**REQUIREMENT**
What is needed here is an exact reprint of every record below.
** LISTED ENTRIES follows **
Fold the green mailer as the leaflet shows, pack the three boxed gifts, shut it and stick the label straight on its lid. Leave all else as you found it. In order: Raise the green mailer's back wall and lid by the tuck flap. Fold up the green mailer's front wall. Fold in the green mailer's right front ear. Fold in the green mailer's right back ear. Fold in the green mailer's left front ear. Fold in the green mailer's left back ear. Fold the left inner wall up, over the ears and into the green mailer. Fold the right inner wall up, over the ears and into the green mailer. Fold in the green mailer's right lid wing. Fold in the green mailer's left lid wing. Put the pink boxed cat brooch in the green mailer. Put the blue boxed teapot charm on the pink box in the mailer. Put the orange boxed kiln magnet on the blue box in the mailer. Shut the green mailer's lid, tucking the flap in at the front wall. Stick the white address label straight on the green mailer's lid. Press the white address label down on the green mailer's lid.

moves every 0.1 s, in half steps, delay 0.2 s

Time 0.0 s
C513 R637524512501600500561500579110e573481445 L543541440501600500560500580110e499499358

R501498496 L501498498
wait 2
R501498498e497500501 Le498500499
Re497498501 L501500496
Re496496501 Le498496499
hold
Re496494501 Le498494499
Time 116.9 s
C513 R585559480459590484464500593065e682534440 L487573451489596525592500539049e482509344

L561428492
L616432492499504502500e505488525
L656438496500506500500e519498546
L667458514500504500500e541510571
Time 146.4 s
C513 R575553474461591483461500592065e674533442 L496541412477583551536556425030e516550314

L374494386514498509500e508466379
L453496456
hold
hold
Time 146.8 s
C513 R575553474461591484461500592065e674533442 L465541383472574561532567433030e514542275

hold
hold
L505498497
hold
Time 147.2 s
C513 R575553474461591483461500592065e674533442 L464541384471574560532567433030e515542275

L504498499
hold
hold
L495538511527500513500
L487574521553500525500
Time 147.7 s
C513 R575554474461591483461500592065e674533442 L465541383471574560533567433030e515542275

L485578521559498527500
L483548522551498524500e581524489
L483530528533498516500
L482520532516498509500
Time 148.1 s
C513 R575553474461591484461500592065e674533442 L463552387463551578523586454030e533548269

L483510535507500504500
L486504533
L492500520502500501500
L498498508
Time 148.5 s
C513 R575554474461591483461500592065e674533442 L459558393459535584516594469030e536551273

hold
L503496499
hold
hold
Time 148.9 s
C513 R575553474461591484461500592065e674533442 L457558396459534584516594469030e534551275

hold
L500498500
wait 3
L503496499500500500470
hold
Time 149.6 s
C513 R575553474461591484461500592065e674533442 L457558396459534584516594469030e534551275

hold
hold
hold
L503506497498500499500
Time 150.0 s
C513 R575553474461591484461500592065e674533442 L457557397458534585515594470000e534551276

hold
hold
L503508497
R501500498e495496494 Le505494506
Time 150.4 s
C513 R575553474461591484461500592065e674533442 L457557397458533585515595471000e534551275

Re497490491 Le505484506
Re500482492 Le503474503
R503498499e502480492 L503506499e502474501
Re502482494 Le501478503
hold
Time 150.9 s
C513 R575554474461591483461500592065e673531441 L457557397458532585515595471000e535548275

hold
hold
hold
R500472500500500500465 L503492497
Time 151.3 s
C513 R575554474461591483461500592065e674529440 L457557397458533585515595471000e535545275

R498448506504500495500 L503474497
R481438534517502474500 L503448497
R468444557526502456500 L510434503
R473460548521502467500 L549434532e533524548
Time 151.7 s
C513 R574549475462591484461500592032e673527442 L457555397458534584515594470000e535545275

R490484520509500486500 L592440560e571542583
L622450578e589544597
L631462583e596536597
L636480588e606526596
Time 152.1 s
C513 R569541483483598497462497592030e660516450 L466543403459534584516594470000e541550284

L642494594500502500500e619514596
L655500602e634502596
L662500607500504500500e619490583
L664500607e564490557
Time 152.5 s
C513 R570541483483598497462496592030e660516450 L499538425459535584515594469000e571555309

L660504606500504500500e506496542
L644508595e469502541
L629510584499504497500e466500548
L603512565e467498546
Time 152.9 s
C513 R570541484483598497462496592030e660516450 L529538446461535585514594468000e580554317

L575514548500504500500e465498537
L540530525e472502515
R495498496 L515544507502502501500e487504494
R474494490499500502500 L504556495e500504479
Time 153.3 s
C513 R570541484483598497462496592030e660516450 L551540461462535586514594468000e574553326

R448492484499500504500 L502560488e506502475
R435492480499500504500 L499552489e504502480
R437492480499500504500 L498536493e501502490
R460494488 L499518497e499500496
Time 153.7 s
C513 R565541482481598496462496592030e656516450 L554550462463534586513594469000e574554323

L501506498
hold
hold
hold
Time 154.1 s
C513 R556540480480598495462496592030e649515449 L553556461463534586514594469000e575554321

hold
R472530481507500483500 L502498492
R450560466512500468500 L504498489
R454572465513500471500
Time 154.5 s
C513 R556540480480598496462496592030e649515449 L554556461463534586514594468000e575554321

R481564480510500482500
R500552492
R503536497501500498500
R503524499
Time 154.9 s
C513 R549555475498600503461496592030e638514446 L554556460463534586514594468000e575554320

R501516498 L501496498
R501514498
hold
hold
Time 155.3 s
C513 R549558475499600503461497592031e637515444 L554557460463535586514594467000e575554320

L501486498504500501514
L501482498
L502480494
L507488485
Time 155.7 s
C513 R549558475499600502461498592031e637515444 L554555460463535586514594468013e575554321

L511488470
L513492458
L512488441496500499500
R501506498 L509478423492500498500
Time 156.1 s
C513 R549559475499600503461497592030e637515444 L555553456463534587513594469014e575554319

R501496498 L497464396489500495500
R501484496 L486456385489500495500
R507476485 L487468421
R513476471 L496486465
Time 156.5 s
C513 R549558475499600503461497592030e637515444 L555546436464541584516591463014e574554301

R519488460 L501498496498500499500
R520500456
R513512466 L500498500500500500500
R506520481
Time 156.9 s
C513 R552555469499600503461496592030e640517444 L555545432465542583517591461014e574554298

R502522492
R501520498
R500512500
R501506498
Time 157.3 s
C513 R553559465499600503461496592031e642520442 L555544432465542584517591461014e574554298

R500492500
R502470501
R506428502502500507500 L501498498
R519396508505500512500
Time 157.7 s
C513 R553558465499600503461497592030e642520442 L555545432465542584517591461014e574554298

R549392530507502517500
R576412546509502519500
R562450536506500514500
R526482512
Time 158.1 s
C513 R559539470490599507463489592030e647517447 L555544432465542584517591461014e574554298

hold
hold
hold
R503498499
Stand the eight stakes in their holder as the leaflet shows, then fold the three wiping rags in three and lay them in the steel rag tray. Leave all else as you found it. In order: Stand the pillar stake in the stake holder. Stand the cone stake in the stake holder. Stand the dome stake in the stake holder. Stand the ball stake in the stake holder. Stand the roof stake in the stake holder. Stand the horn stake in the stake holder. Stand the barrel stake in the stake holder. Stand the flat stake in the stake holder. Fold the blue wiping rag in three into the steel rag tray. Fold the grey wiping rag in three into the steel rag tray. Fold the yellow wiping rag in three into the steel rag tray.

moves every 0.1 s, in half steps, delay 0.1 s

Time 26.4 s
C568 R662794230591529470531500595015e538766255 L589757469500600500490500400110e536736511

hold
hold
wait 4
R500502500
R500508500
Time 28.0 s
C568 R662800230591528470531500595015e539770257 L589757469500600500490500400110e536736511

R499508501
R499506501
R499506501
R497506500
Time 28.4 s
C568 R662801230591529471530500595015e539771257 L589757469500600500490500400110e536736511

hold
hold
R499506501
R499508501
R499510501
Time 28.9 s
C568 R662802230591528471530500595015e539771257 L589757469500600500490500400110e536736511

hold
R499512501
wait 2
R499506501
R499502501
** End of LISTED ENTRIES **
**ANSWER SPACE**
Fold the green mailer as the leaflet shows, pack the three boxed gifts, shut it and stick the label straight on its lid. Leave all else as you found it. In order: Raise the green mailer's back wall and lid by the tuck flap. Fold up the green mailer's front wall. Fold in the green mailer's right front ear. Fold in the green mailer's right back ear. Fold in the green mailer's left front ear. Fold in the green mailer's left back ear. Fold the left inner wall up, over the ears and into the green mailer. Fold the right inner wall up, over the ears and into the green mailer. Fold in the green mailer's right lid wing. Fold in the green mailer's left lid wing. Put the pink boxed cat brooch in the green mailer. Put the blue boxed teapot charm on the pink box in the mailer. Put the orange boxed kiln magnet on the blue box in the mailer. Shut the green mailer's lid, tucking the flap in at the front wall. Stick the white address label straight on the green mailer's lid. Press the white address label down on the green mailer's lid.

moves every 0.1 s, in half steps, delay 0.2 s

Time 0.0 s
C513 R637524512501600500561500579110e573481445 L543541440501600500560500580110e499499358

R501498496 L501498498
wait 2
R501498498e497500501 Le498500499
Re497498501 L501500496
Re496496501 Le498496499
hold
Re496494501 Le498494499
Time 116.9 s
C513 R585559480459590484464500593065e682534440 L487573451489596525592500539049e482509344

L561428492
L616432492499504502500e505488525
L656438496500506500500e519498546
L667458514500504500500e541510571
Time 146.4 s
C513 R575553474461591483461500592065e674533442 L496541412477583551536556425030e516550314

L374494386514498509500e508466379
L453496456
hold
hold
Time 146.8 s
C513 R575553474461591484461500592065e674533442 L465541383472574561532567433030e514542275

hold
hold
L505498497
hold
Time 147.2 s
C513 R575553474461591483461500592065e674533442 L464541384471574560532567433030e515542275

L504498499
hold
hold
L495538511527500513500
L487574521553500525500
Time 147.7 s
C513 R575554474461591483461500592065e674533442 L465541383471574560533567433030e515542275

L485578521559498527500
L483548522551498524500e581524489
L483530528533498516500
L482520532516498509500
Time 148.1 s
C513 R575553474461591484461500592065e674533442 L463552387463551578523586454030e533548269

L483510535507500504500
L486504533
L492500520502500501500
L498498508
Time 148.5 s
C513 R575554474461591483461500592065e674533442 L459558393459535584516594469030e536551273

hold
L503496499
hold
hold
Time 148.9 s
C513 R575553474461591484461500592065e674533442 L457558396459534584516594469030e534551275

hold
L500498500
wait 3
L503496499500500500470
hold
Time 149.6 s
C513 R575553474461591484461500592065e674533442 L457558396459534584516594469030e534551275

hold
hold
hold
L503506497498500499500
Time 150.0 s
C513 R575553474461591484461500592065e674533442 L457557397458534585515594470000e534551276

hold
hold
L503508497
R501500498e495496494 Le505494506
Time 150.4 s
C513 R575553474461591484461500592065e674533442 L457557397458533585515595471000e534551275

Re497490491 Le505484506
Re500482492 Le503474503
R503498499e502480492 L503506499e502474501
Re502482494 Le501478503
hold
Time 150.9 s
C513 R575554474461591483461500592065e673531441 L457557397458532585515595471000e535548275

hold
hold
hold
R500472500500500500465 L503492497
Time 151.3 s
C513 R575554474461591483461500592065e674529440 L457557397458533585515595471000e535545275

R498448506504500495500 L503474497
R481438534517502474500 L503448497
R468444557526502456500 L510434503
R473460548521502467500 L549434532e533524548
Time 151.7 s
C513 R574549475462591484461500592032e673527442 L457555397458534584515594470000e535545275

R490484520509500486500 L592440560e571542583
L622450578e589544597
L631462583e596536597
L636480588e606526596
Time 152.1 s
C513 R569541483483598497462497592030e660516450 L466543403459534584516594470000e541550284

L642494594500502500500e619514596
L655500602e634502596
L662500607500504500500e619490583
L664500607e564490557
Time 152.5 s
C513 R570541483483598497462496592030e660516450 L499538425459535584515594469000e571555309

L660504606500504500500e506496542
L644508595e469502541
L629510584499504497500e466500548
L603512565e467498546
Time 152.9 s
C513 R570541484483598497462496592030e660516450 L529538446461535585514594468000e580554317

L575514548500504500500e465498537
L540530525e472502515
R495498496 L515544507502502501500e487504494
R474494490499500502500 L504556495e500504479
Time 153.3 s
C513 R570541484483598497462496592030e660516450 L551540461462535586514594468000e574553326

R448492484499500504500 L502560488e506502475
R435492480499500504500 L499552489e504502480
R437492480499500504500 L498536493e501502490
R460494488 L499518497e499500496
Time 153.7 s
C513 R565541482481598496462496592030e656516450 L554550462463534586513594469000e574554323

L501506498
hold
hold
hold
Time 154.1 s
C513 R556540480480598495462496592030e649515449 L553556461463534586514594469000e575554321

hold
R472530481507500483500 L502498492
R450560466512500468500 L504498489
R454572465513500471500
Time 154.5 s
C513 R556540480480598496462496592030e649515449 L554556461463534586514594468000e575554321

R481564480510500482500
R500552492
R503536497501500498500
R503524499
Time 154.9 s
C513 R549555475498600503461496592030e638514446 L554556460463534586514594468000e575554320

R501516498 L501496498
R501514498
hold
hold
Time 155.3 s
C513 R549558475499600503461497592031e637515444 L554557460463535586514594467000e575554320

L501486498504500501514
L501482498
L502480494
L507488485
Time 155.7 s
C513 R549558475499600502461498592031e637515444 L554555460463535586514594468013e575554321

L511488470
L513492458
L512488441496500499500
R501506498 L509478423492500498500
Time 156.1 s
C513 R549559475499600503461497592030e637515444 L555553456463534587513594469014e575554319

R501496498 L497464396489500495500
R501484496 L486456385489500495500
R507476485 L487468421
R513476471 L496486465
Time 156.5 s
C513 R549558475499600503461497592030e637515444 L555546436464541584516591463014e574554301

R519488460 L501498496498500499500
R520500456
R513512466 L500498500500500500500
R506520481
Time 156.9 s
C513 R552555469499600503461496592030e640517444 L555545432465542583517591461014e574554298

R502522492
R501520498
R500512500
R501506498
Time 157.3 s
C513 R553559465499600503461496592031e642520442 L555544432465542584517591461014e574554298

R500492500
R502470501
R506428502502500507500 L501498498
R519396508505500512500
Time 157.7 s
C513 R553558465499600503461497592030e642520442 L555545432465542584517591461014e574554298

R549392530507502517500
R576412546509502519500
R562450536506500514500
R526482512
Time 158.1 s
C513 R559539470490599507463489592030e647517447 L555544432465542584517591461014e574554298

hold
hold
hold
R503498499
Stand the eight stakes in their holder as the leaflet shows, then fold the three wiping rags in three and lay them in the steel rag tray. Leave all else as you found it. In order: Stand the pillar stake in the stake holder. Stand the cone stake in the stake holder. Stand the dome stake in the stake holder. Stand the ball stake in the stake holder. Stand the roof stake in the stake holder. Stand the horn stake in the stake holder. Stand the barrel stake in the stake holder. Stand the flat stake in the stake holder. Fold the blue wiping rag in three into the steel rag tray. Fold the grey wiping rag in three into the steel rag tray. Fold the yellow wiping rag in three into the steel rag tray.

moves every 0.1 s, in half steps, delay 0.1 s

Time 26.4 s
C568 R662794230591529470531500595015e538766255 L589757469500600500490500400110e536736511

hold
hold
wait 4
R500502500
R500508500
Time 28.0 s
C568 R662800230591528470531500595015e539770257 L589757469500600500490500400110e536736511

R499508501
R499506501
R499506501
R497506500
Time 28.4 s
C568 R662801230591529471530500595015e539771257 L589757469500600500490500400110e536736511

hold
hold
R499506501
R499508501
R499510501
Time 28.9 s
C568 R662802230591528471530500595015e539771257 L589757469500600500490500400110e536736511

hold
R499512501
wait 2
R499506501
R499502501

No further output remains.